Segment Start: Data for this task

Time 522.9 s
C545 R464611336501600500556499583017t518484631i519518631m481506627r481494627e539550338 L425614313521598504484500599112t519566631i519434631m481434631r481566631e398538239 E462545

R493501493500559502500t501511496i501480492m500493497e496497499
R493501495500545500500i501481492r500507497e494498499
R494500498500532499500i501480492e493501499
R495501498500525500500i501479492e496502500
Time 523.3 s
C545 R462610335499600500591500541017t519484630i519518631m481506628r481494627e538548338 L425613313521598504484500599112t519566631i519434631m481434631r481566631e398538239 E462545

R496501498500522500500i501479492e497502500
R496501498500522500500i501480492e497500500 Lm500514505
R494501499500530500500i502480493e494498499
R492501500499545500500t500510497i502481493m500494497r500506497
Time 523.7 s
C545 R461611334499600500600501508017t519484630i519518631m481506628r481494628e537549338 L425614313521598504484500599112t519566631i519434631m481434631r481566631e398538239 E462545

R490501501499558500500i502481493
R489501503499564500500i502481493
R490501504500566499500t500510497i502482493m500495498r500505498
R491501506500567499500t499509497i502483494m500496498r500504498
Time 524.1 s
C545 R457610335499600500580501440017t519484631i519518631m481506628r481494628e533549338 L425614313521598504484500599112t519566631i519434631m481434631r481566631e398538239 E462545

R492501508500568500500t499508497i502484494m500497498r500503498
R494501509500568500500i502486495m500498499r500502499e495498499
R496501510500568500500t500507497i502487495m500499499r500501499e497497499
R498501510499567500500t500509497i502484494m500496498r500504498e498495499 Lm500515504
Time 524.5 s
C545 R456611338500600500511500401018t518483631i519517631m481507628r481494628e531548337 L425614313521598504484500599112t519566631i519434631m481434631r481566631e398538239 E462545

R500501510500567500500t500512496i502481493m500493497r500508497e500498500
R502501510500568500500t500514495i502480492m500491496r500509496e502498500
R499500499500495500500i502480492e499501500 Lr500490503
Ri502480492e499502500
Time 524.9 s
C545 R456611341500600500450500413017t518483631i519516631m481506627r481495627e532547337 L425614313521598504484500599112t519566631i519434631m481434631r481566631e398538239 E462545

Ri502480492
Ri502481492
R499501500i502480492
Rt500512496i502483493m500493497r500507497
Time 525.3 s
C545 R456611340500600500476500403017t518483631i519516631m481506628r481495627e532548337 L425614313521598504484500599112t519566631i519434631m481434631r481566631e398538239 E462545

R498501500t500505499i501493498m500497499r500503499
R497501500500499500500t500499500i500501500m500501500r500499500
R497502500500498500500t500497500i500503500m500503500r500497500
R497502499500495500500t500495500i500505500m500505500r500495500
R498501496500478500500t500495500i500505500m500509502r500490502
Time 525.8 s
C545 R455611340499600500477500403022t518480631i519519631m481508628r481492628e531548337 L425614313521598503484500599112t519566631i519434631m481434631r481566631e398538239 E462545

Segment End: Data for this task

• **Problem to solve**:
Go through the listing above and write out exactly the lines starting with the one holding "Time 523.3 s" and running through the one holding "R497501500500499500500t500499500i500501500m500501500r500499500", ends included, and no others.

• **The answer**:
Time 523.3 s
C545 R462610335499600500591500541017t519484630i519518631m481506628r481494627e538548338 L425613313521598504484500599112t519566631i519434631m481434631r481566631e398538239 E462545

R496501498500522500500i501479492e497502500
R496501498500522500500i501480492e497500500 Lm500514505
R494501499500530500500i502480493e494498499
R492501500499545500500t500510497i502481493m500494497r500506497
Time 523.7 s
C545 R461611334499600500600501508017t519484630i519518631m481506628r481494628e537549338 L425614313521598504484500599112t519566631i519434631m481434631r481566631e398538239 E462545

R490501501499558500500i502481493
R489501503499564500500i502481493
R490501504500566499500t500510497i502482493m500495498r500505498
R491501506500567499500t499509497i502483494m500496498r500504498
Time 524.1 s
C545 R457610335499600500580501440017t519484631i519518631m481506628r481494628e533549338 L425614313521598504484500599112t519566631i519434631m481434631r481566631e398538239 E462545

R492501508500568500500t499508497i502484494m500497498r500503498
R494501509500568500500i502486495m500498499r500502499e495498499
R496501510500568500500t500507497i502487495m500499499r500501499e497497499
R498501510499567500500t500509497i502484494m500496498r500504498e498495499 Lm500515504
Time 524.5 s
C545 R456611338500600500511500401018t518483631i519517631m481507628r481494628e531548337 L425614313521598504484500599112t519566631i519434631m481434631r481566631e398538239 E462545

R500501510500567500500t500512496i502481493m500493497r500508497e500498500
R502501510500568500500t500514495i502480492m500491496r500509496e502498500
R499500499500495500500i502480492e499501500 Lr500490503
Ri502480492e499502500
Time 524.9 s
C545 R456611341500600500450500413017t518483631i519516631m481506627r481495627e532547337 L425614313521598504484500599112t519566631i519434631m481434631r481566631e398538239 E462545

Ri502480492
Ri502481492
R499501500i502480492
Rt500512496i502483493m500493497r500507497
Time 525.3 s
C545 R456611340500600500476500403017t518483631i519516631m481506628r481495627e532548337 L425614313521598504484500599112t519566631i519434631m481434631r481566631e398538239 E462545

R498501500t500505499i501493498m500497499r500503499
R497501500500499500500t500499500i500501500m500501500r500499500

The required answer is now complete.